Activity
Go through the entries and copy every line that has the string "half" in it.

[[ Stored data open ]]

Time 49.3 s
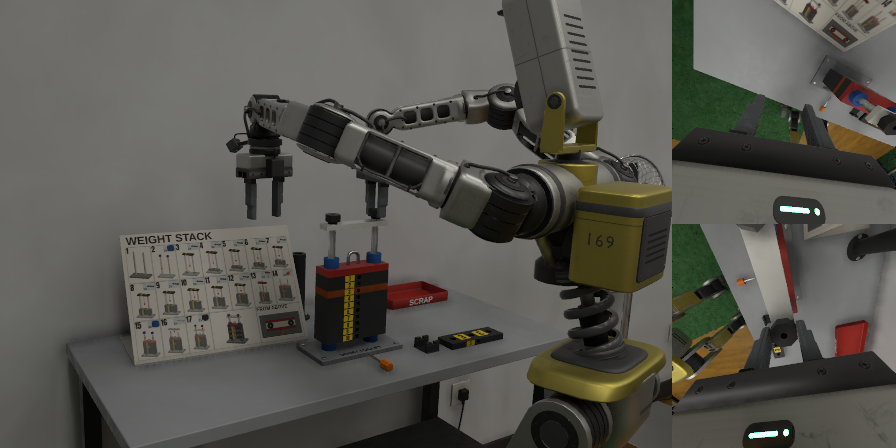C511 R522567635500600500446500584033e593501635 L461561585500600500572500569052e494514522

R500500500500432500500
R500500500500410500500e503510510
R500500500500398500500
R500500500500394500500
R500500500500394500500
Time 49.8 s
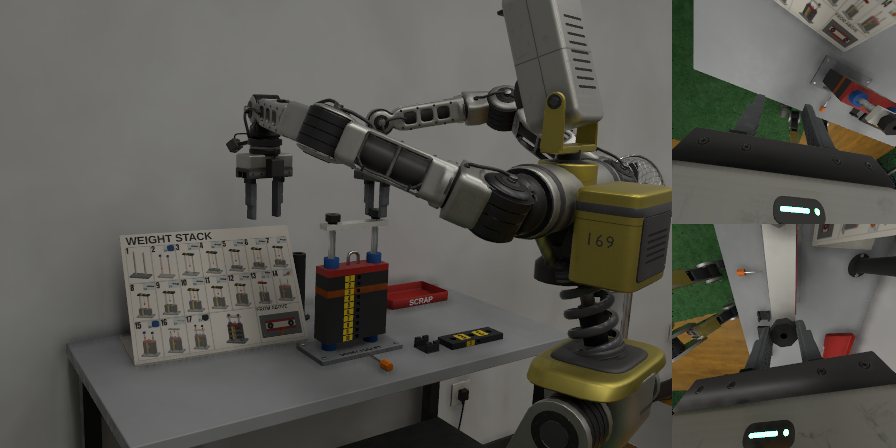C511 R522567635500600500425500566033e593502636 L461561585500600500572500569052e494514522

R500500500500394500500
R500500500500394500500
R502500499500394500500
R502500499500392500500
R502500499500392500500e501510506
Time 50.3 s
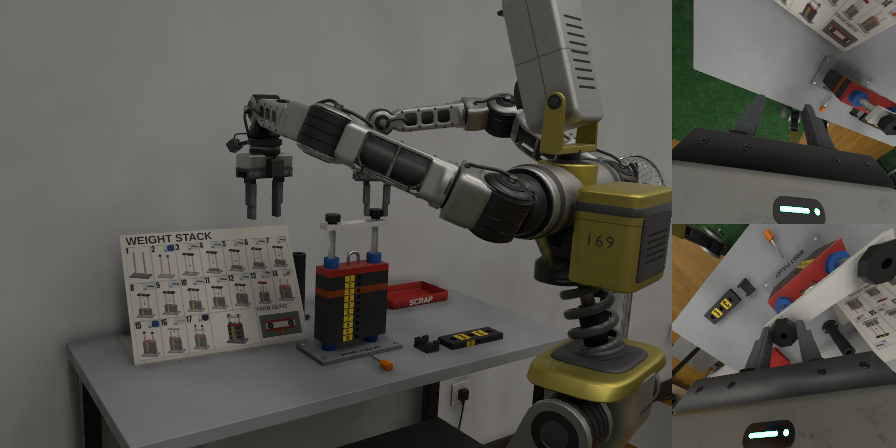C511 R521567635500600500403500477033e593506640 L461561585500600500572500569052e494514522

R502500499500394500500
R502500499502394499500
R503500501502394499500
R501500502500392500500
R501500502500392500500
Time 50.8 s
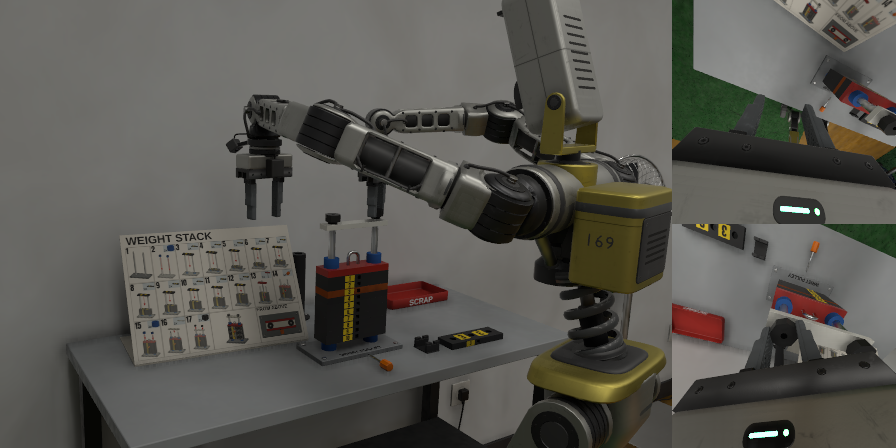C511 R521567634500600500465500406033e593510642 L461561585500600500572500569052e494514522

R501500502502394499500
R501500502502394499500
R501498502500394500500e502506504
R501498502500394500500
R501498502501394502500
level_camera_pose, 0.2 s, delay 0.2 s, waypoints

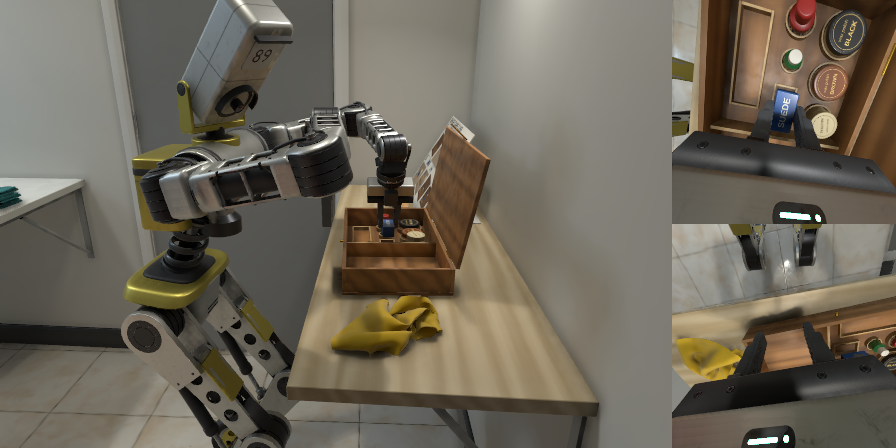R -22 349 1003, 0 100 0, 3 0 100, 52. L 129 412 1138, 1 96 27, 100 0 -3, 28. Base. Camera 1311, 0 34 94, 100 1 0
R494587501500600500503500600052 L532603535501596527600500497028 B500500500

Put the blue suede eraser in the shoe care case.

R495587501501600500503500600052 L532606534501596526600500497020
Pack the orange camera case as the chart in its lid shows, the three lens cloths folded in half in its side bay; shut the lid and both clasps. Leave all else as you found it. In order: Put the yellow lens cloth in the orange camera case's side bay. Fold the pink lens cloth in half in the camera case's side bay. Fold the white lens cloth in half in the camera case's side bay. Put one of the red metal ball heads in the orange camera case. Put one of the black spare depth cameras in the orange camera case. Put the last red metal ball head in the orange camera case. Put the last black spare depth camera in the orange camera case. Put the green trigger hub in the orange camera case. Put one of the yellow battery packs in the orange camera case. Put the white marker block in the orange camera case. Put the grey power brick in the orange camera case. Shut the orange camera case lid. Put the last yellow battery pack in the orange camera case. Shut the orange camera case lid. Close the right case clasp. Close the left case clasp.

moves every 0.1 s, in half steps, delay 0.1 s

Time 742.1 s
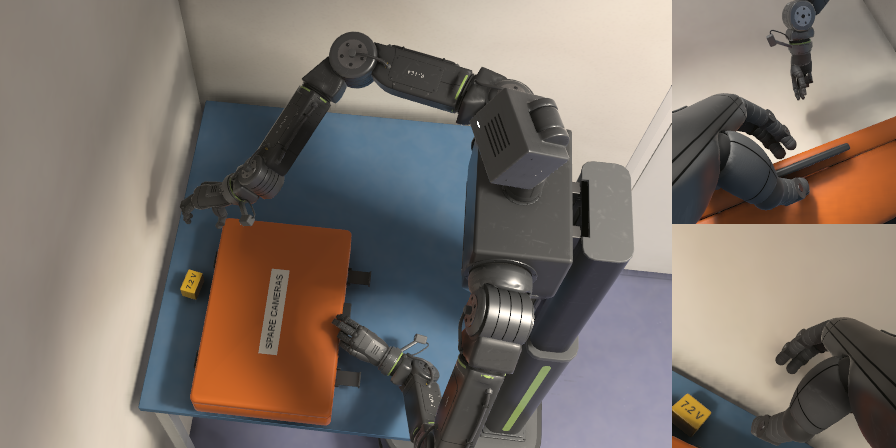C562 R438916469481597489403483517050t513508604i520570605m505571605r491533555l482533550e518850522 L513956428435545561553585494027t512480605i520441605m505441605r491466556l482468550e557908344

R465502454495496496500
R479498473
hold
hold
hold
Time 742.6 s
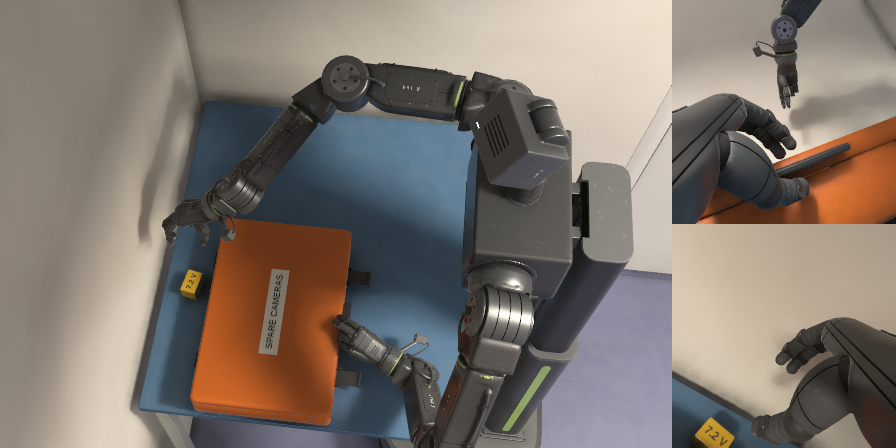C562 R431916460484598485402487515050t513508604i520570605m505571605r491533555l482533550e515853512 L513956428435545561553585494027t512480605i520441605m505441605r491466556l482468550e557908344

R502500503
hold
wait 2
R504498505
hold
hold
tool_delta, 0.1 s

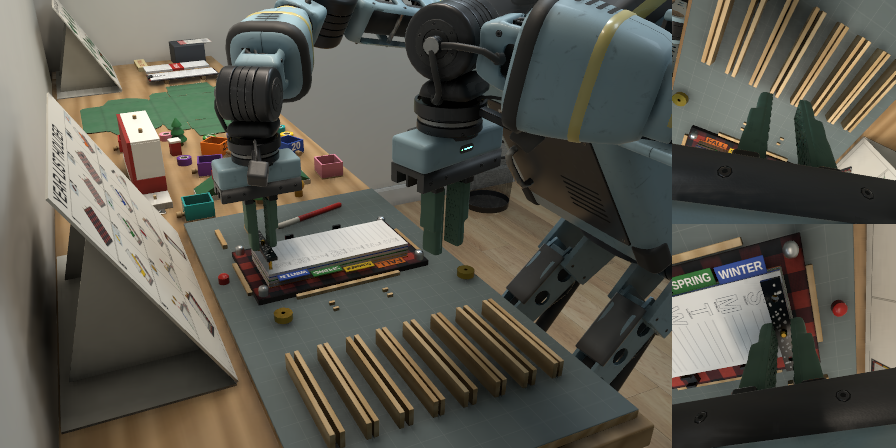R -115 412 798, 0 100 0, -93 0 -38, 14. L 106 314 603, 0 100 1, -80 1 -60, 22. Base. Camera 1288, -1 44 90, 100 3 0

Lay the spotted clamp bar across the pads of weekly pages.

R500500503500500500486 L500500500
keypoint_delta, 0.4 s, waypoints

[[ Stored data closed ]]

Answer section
Pack the orange camera case as the chart in its lid shows, the three lens cloths folded in half in its side bay; shut the lid and both clasps. Leave all else as you found it. In order: Put the yellow lens cloth in the orange camera case's side bay. Fold the pink lens cloth in half in the camera case's side bay. Fold the white lens cloth in half in the camera case's side bay. Put one of the red metal ball heads in the orange camera case. Put one of the black spare depth cameras in the orange camera case. Put the last red metal ball head in the orange camera case. Put the last black spare depth camera in the orange camera case. Put the green trigger hub in the orange camera case. Put one of the yellow battery packs in the orange camera case. Put the white marker block in the orange camera case. Put the grey power brick in the orange camera case. Shut the orange camera case lid. Put the last yellow battery pack in the orange camera case. Shut the orange camera case lid. Close the right case clasp. Close the left case clasp.
moves every 0.1 s, in half steps, delay 0.1 s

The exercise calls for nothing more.